A pesar de considerar mi ingeniosa teoría, me avergonzaba un poco inculpar a Thurston, hasta que me di cuenta de que el verdadero investigador debe considerar a todos como sospechosos. Williams mismo, por ejemplo. ¿Había algún modo posible de involucrarlo? ¿Había algún truco de tiempo o lugar como los que se me había enseñado a buscar en mis estudios de investigación criminal que conectara al doctor Tate o incluso al sargento de Policía con el asesinato? ¿O a la criada? ¿O a la cocinera? Sabía muy bien que no debía dejar de lado a nadie aunque su inocencia fuera obvia. Del estudio de los métodos de esos tres nombres brillantes que se sentaban junto a mí aprendí que al final señalarían a la única persona de la cual yo no había sospechado. Por ello seguí el sencillo plan de sospechar de todos. Estaba decidido a no dejarme sorprender.
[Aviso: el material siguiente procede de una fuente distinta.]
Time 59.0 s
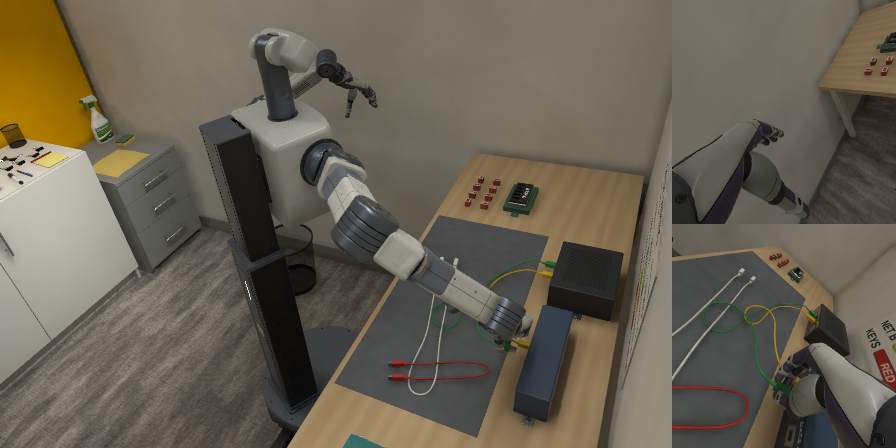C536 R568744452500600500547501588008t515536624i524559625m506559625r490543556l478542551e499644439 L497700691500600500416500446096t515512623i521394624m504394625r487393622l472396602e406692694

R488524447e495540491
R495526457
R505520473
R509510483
Pero lo enloquecedor era que, por más que sospechara, no podía encontrar ninguna razón para relacionar a nadie de la casa con el asesinato de Mary Thurston, y al final mis sospechas no eran más que pequeños intentos humillantes por creer que aquellos que no me gustaban, como Norris y Stall, eran culpables, y aquellos con los que simpatizaba, como Williams y Fellowes, no lo eran. Lo cual, tuve que reconocerlo, no era precisamente, un método basado en la deducción.
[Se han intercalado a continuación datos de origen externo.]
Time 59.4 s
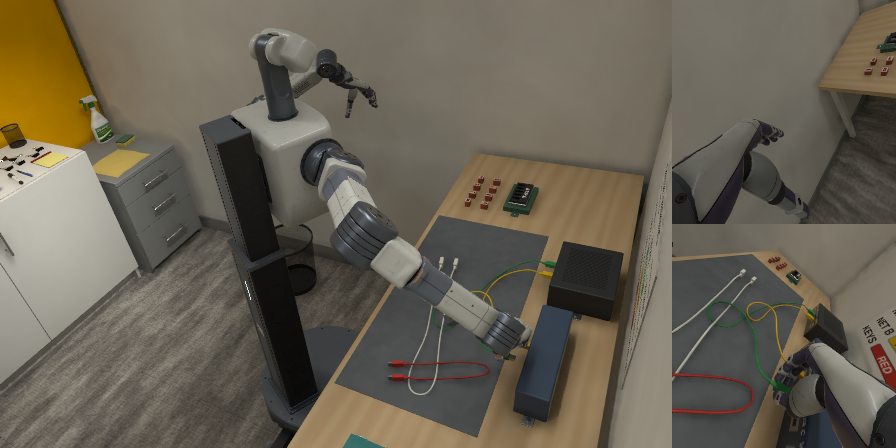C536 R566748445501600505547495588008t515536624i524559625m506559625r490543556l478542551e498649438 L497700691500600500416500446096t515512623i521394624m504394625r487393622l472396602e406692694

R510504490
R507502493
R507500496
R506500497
Y sin embargo… alguien lo había hecho. No se trataba de un suicidio. Una mujer no grita tres veces antes de cortarse la garganta con un tajo producido, según el médico, por un hombre fuerte. Y había que descubrir a esa persona. Esto también era seguro. Nunca oí de ningún caso en el que estuviera envuelto alguno de estos tres investigadores que terminara con un misterio no resuelto, menos todavía un caso en el que trabajaban los tres. Y si las pistas halladas les habían revelado tanto como para que lord Simon Plimsoll hojeara un libro con calma, para que monsieur Picon descansara observando el fuego y para que monseñor Smith hablara de arte medieval, yo podría entonces aprender algo de ellos.
Las sogas, los tatuajes, los avisos, el rapé, el hecho de que el párroco hubiera llamado «lavabo» a algo, las joyas en la habitación de Strickland… ¿por qué, me pregunté a mí mismo, significaban tanto estas cosas para los grandes cerebros que tenía cerca, y tan poco para mí? Porque, me respondí, estos hombres eran investigadores, mientras que yo era un mero observador. Pero deseaba, y lo deseaba de todo corazón, tener una teoría, como ellos.
No importa. En pocos momentos comenzaría el interrogatorio y, sin duda, eso lo aclararía todo.